Current information systems in education could incorporate these features in a gradual manner. An initial step would be to ensure that longitudinal data systems are able to establish a student–teacher data link and thus enable a closer examination of instructional practices. Secondly, next-generation systems would be characterised by the ability to integrate data from virtual learning environments used in schools and higher education institutions to provide access to digital teaching and learning resources. This would likely require the adoption of interoperability standards for data mining and linkage across platforms. Data integration does not necessarily involve transferring data from multiple sources into a single system. Instead, integration can more easily be achieved by making systems interoperable, that is, able to read, mine and link data from one another. Open technical standards and definitions pave the way for this type of integration, so that data from multiple feeding databases can be accessed, visualised and analysed through a single system or interface.
Relying on the combination of administrative and assessment data from multiple sources, next-generation systems would then be powered by learning analytics to make customised recommendations and provide links to specific instructional and learning materials. The application of learning analytics would enable systems to organise the navigation of banks of resources through techniques such as knowledge domain modelling, which uses personal data to compare a learner’s knowledge with the mapping of knowledge in a discipline and provide personalised content and tasks to support progress in learning (Siemens, 2013).
Another essential feature of next-generation systems would be a greater integration of analysis and reporting tools to facilitate feedback and knowledge flows. Rapid feedback loops that keep pace with data generation cycles can enable more dynamic learning environments for students and teachers, as well as the faster evaluation of interventions by educational researchers and policymakers. At the school levels, enhanced analysis and reporting tools would include automated reports, flexible data visualisation interfaces such as customisable dashboards, and discussion tools. For researchers and administrators, enhanced analytical capacity would stem from reduced delays in the turnaround of data and a greater ability to make relevant comparisons between schools and programs.

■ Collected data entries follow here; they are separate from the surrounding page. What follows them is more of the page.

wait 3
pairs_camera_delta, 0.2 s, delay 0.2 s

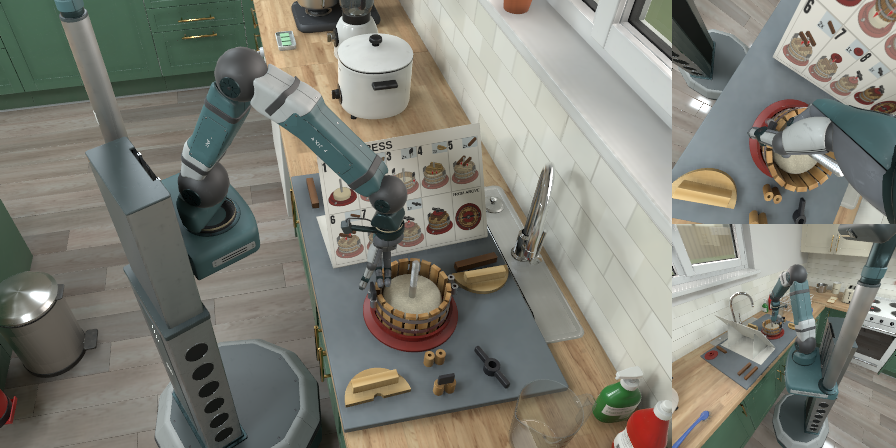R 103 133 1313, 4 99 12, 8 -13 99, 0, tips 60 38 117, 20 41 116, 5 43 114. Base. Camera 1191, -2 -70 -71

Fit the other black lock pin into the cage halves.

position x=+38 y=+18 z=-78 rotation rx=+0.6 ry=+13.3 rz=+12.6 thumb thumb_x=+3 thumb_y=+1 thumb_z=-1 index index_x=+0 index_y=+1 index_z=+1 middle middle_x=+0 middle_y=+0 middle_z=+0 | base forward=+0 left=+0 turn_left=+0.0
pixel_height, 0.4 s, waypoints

Next-generation systems should, therefore, be thought of as ‘learning systems’ or ‘expert systems’ with the potential to foster a culture of learning and of continuous improvement. Building on prior waves of systems designed to provide an overview of student and school performance at the system level, the main aim of future systems should be to foster improvement by giving quick feedback and supportive tools to teachers, schools and students. The enhanced capabilities of next-generation information systems would thus open the door for a forward-looking re-orientation of the use of data and information technologies in education, away from a traditional focus on reporting and accountability purposes and towards informing concrete practices in teaching and learning (NFES, 2011; OECD, 2010, 2015).
Method
We bring an international perspective to the analysis of education data systems by presenting results from a survey of 64 systems in 30 countries carried out by the OECD CERI. 1 The survey was undertaken as part of the CERI project Innovation Strategy for Education and Training, which explores the role of technology in facilitating self-sustained improvement and experimentation alongside other innovation levers in education. It was administered online between 2010 and 2015 to staff responsible for national, regional or city-wide education information systems, whose profiles ranged from chief data officers with responsibilities in the design and governance of the systems to technical staff involved in daily operations. The survey collected a total of 46 responses from 30 OECD and partner countries/regions. This information was supplemented with data from 18 state-wide systems in the US collected by the non-profit organisation Data Quality Campaign (DQC) for its 2013 Data for Action survey (DQC, 2013). 2
The survey questionnaire consisted of 42 items combining closed-ended and open-ended formats and included a set of notes clarifying technical terms. It collected information according to 10 main sections: main goals of the system; data model (i.e. data elements at the individual, school and region/country level); coverage and frequency of collection; data linkages; data quality processes; access rights and restrictions, and speed of access; comparison possibilities offered by the interface; instructional materials, communities of practice and professional development; accountability usage; and other features related to third-party uses (e.g. interoperability).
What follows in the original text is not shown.